Investigative Analysis

Melatonin Levels and the Graveyard Shift

March 2007

The most undesirable shift available for workers everywhere may have just gotten a little bit worse. Researchers from Harvard University, in a Nurse's Health Study of more than 78,000 subjects, believe that working even a few night shifts a month might increase your risk of colorectal cancer.

The higher risk is believed to be linked to low levels of melatonin, a hormone involved in regulating sleep. When under lab observation, melatonin acts as an inhibitor to tumors.

Melatonin levels reach their highest in the middle of the night for most people. They are so fragile that turning on the light can decrease the level by 10%. After just two weeks of intermittent light nightly, humans experience a rapid decline in melatonin production, according to Nurse's Health Study researchers.

This development is just the latest in a line of studies whose aims were to determine the role reduced melatonin levels play in a person's health.

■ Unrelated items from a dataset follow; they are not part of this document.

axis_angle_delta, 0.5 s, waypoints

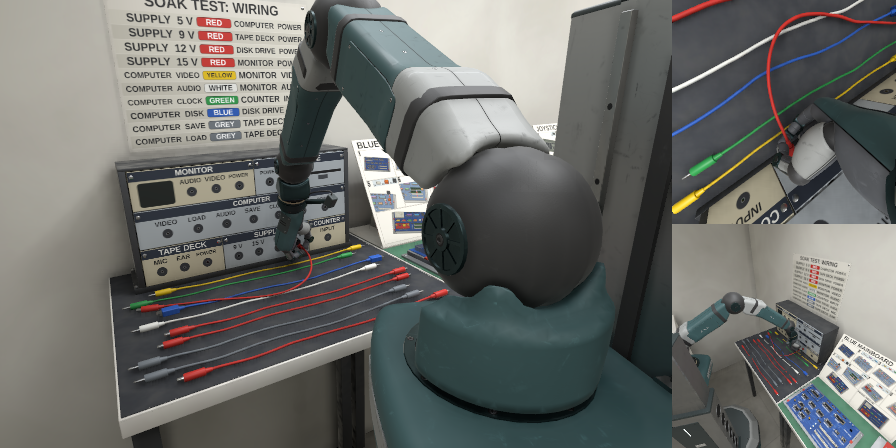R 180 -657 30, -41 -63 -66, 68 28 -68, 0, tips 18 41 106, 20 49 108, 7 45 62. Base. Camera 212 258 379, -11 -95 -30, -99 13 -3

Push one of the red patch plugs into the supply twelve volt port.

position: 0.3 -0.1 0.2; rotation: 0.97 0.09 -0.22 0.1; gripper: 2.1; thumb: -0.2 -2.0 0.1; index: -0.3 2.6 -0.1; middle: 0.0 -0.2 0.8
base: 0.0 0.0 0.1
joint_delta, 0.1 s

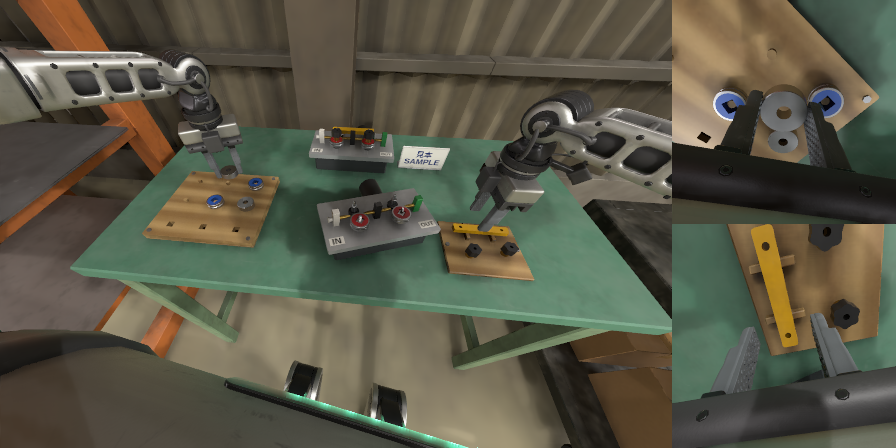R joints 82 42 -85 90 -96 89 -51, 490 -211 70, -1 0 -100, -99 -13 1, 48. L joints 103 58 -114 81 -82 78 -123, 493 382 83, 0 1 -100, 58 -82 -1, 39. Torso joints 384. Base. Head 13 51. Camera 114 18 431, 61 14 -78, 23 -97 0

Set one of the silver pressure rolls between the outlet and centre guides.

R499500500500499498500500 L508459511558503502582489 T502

A German study published in 2002 concluded, "since humans are exposed universally, even small risk elevations could lead to numerous cases." A study of 813 patients aged 20-74, conducted at the Fred Hutchinson Cancer Research Center in Seattle, Washington, discovered that "breast cancer risk was increased among subjects who frequently did not sleep during the period of night when melatonin levels were typically at their highest." Further, "there was an indication of increased risk among subjects with the brightest bedrooms. Graveyard shift work was associated with increased breast cancer risk…with a trend of increased risk with increasing years and with more hours per week of graveyard shift work."

Another study, this one conducted by the Department of Neurology at Jefferson Medical College in Philadelphia, PA, discovered "epidemiological observations of decreased breast cancer in blind women and increased breast cancer in women who do shift work." These sentiments were echoed by researchers in St. Petersburg, Russia, who discovered, "light deprivation inhibits the carcinogenesis"…observing an "increased risk of breast cancer in night shift workers, flight attendants, radio and telegraph operators and (a) decreased risk in blind women."

The Harvard study's co-author, Francine Laden of Boston's Brigham and Women's Hospital, does offer some encouragement for those presently working night shifts. She maintains that sleeping in as dark a room as possible during the day may counteract night-shift workers decline in melatonin production.